Tom Yin Gong soup is a characteristic sour and spicy soup in Thailand and Laos, Tom Yin is sour and spicy meaning, Gong is the meaning of shrimp, translated is actually sour and spicy shrimp soup, the main ingredients of this soup are lemon leaves, lemongrass, shrimp, nan ginger, etc., Tom Yin Gong soup is very common in Thailand, large and small restaurants ordinary people drink this soup, thus becoming a representative of Thai cuisine, at the same time he is also in other Southeast Asian countries, such as Malaysia, Singapore Indonesia is a very popular dish, many friends ask tom Yin Gong how to do, so the classic Thai cuisine representative, It's time to share that Thais have different preferences for the cooking method of Tom Yin Gong, the most basic ingredient is Tom Yin Gong sauce, some people will add coconut milk, some people add flower milk, and some people add both, or neither of the Qing Dong Gong soup.
The soul of Tom Yin Gong soup is shrimp head, shrimp shell, I see that many people like to put a lot of seafood ingredients when cooking Tom Yin Gong, in fact, it will affect the taste of this signature Thai dish, but also increase the cost, so only put shrimp This main ingredient on the line, the taste is just right, do not have to add icing on the cake is the most perfect.
The most important thing about Tom Yin Gong soup is Tom Yin Gong sauce, many shopping malls can sell Tom Yin Gong sauce, very cheap, in addition to cooking soup, Tom Yin Gong sauce can also be mixed with noodles to eat, but also very delicious, a material can be used for two purposes.
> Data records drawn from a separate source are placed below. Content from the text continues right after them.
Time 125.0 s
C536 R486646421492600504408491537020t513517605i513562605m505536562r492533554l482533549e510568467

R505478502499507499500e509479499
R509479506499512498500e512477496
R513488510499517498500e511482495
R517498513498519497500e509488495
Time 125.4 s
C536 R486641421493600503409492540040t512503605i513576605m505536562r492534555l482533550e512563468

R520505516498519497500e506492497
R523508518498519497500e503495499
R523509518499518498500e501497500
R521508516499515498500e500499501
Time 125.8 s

Thai Tom Yin Gong soup is prepared as follows
1: Wash the mushrooms and change the knife to water, shrimp to shrimp line shrimp shell head do not go. Rinse off with clean water.
2) Wrap lemongrass, chili pepper, ginger, lemon leaves, wrap in a spice packet and add some shrimp skin.
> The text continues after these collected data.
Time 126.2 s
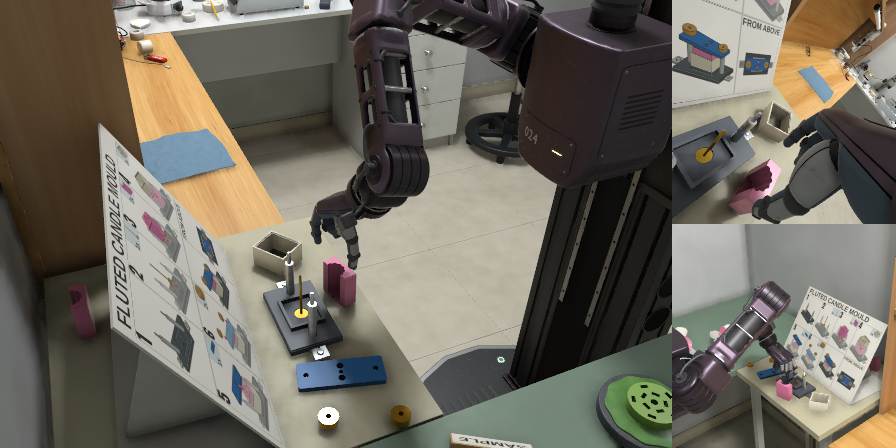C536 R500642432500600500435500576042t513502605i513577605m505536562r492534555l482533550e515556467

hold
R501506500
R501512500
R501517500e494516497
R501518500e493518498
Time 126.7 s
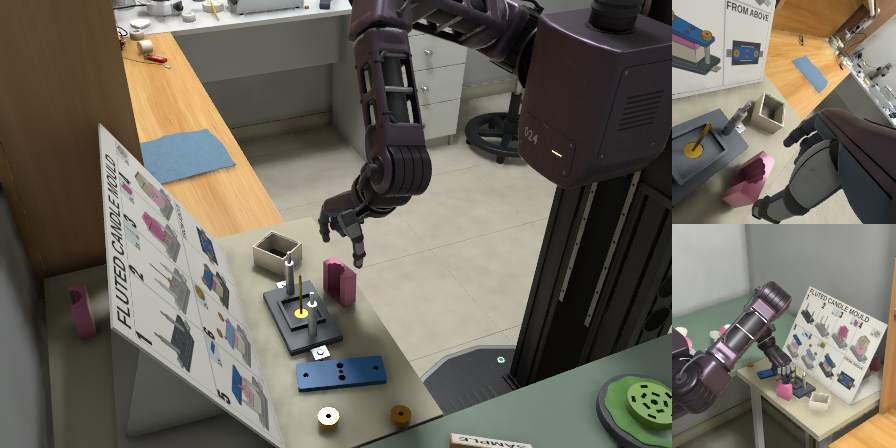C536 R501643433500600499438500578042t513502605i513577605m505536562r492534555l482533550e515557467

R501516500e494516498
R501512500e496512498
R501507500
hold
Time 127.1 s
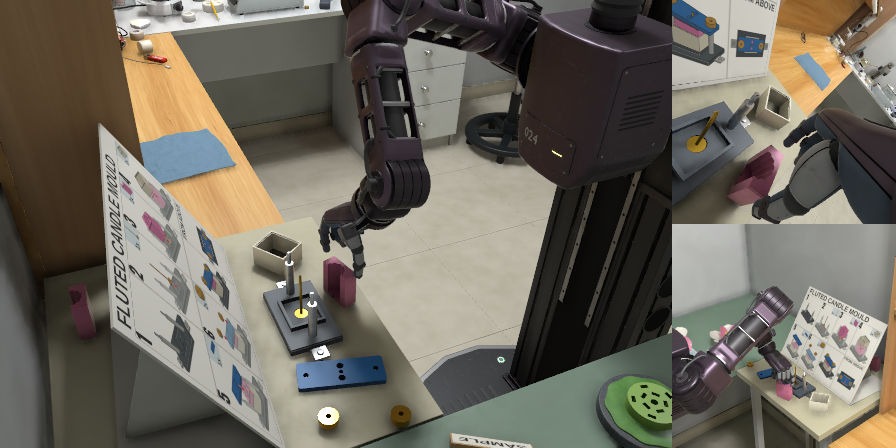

3) Add water to the pot, put in the material package, when the water is boiling, add the Tom Yin Gong soup sauce,
4) Seasoning, add fish sauce, lemon juice, chicken essence, MSG fish sauce is salty,
5) Take out the ingredients and add the prepared ingredients mushrooms, shrimp, tomato, add some chopped lemon leaves, lemongrass ginger.
6) Turn off the heat, add coconut milk or flower milk and stir well, garnish with parsley, drizzle with red oil and remove from the pan
Cooking skills
1, shrimp can also not be shelled.
2, If you like a little more sour and spicy, you can put more lemon juice, tomato, millet spicy.
3, the good Tom Yin Gong soup can also add small dumplings, small wontons like that to eat, sour and very appetizing.
4, Tom Yin Gong soup sauce can be bought in supermarkets or online.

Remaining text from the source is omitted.